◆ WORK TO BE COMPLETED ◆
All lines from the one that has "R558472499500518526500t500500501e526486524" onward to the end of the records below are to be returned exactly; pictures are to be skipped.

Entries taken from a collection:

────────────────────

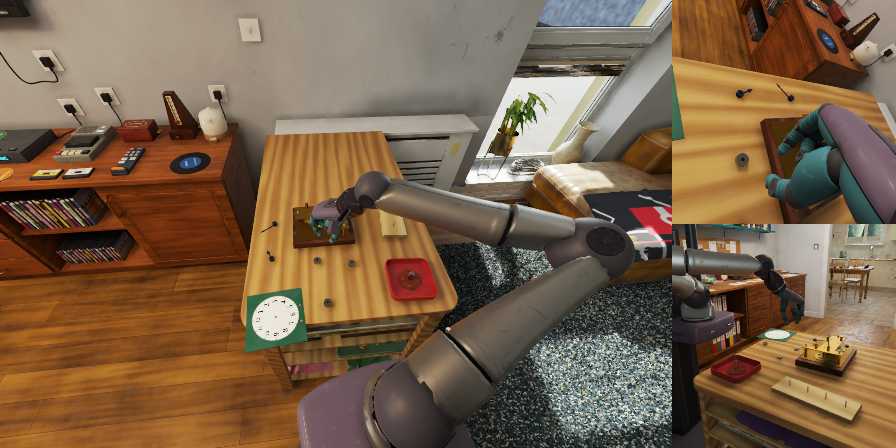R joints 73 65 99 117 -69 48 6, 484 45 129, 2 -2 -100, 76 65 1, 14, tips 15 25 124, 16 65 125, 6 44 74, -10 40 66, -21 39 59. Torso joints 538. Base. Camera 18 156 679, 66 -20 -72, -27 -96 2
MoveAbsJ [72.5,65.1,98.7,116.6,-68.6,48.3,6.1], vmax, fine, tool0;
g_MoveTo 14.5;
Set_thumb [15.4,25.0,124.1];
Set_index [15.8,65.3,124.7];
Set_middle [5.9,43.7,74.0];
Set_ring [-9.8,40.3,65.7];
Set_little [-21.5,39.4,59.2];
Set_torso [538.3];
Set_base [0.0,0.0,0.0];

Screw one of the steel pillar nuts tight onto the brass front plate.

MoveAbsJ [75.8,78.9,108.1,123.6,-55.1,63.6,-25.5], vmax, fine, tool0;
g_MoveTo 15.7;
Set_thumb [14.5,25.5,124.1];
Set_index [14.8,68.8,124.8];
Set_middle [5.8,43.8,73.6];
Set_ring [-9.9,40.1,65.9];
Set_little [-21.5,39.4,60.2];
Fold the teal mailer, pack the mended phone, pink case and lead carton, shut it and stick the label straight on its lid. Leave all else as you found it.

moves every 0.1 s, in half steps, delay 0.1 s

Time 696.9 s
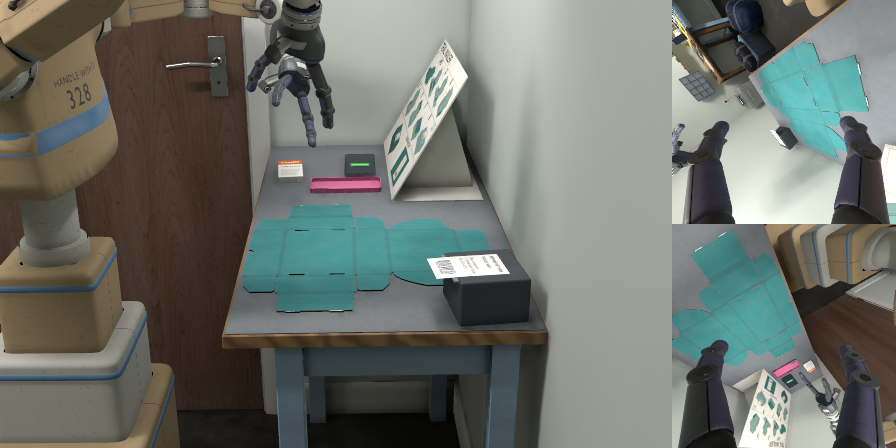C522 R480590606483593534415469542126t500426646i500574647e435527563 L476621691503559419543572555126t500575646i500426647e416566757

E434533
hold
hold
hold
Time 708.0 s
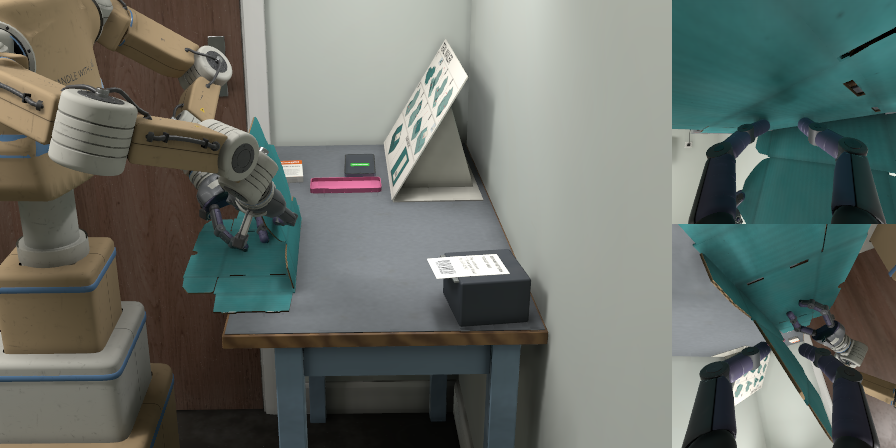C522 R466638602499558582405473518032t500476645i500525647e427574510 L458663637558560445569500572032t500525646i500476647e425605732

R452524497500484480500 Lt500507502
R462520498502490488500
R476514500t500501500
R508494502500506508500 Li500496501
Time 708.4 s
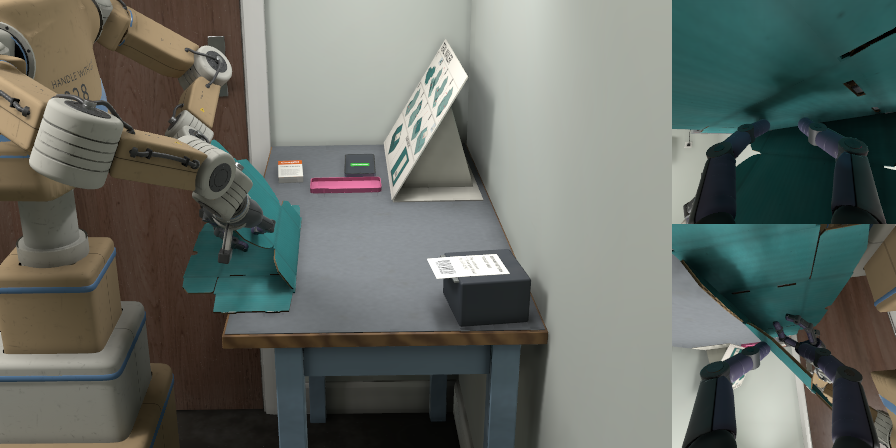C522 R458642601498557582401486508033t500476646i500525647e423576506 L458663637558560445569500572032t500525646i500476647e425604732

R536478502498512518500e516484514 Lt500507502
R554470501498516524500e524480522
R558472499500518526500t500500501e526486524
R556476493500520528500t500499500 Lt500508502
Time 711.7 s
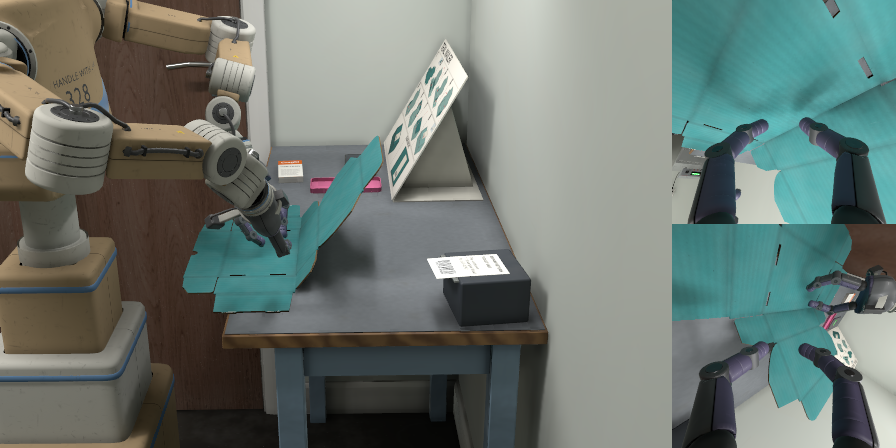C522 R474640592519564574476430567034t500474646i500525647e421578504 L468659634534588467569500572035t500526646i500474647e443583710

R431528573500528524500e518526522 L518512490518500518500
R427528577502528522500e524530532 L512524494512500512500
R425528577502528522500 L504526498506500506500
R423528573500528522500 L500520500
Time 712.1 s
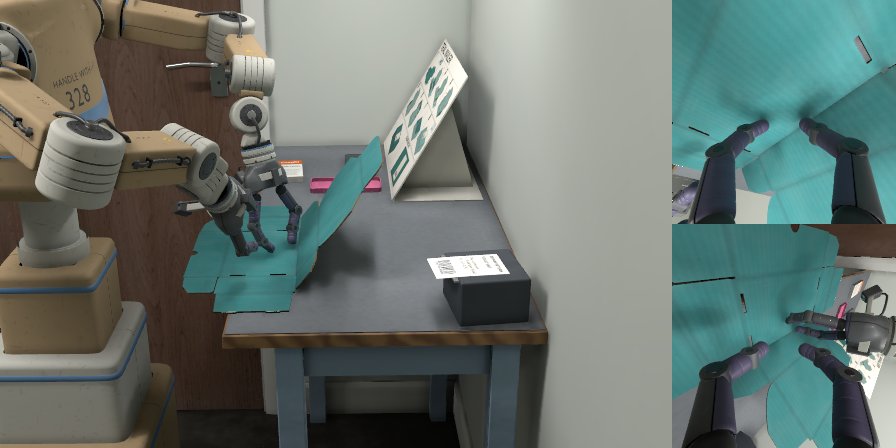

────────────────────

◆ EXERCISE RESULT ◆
R558472499500518526500t500500501e526486524
R556476493500520528500t500499500 Lt500508502
Time 711.7 s
C522 R474640592519564574476430567034t500474646i500525647e421578504 L468659634534588467569500572035t500526646i500474647e443583710

R431528573500528524500e518526522 L518512490518500518500
R427528577502528522500e524530532 L512524494512500512500
R425528577502528522500 L504526498506500506500
R423528573500528522500 L500520500
Time 712.1 s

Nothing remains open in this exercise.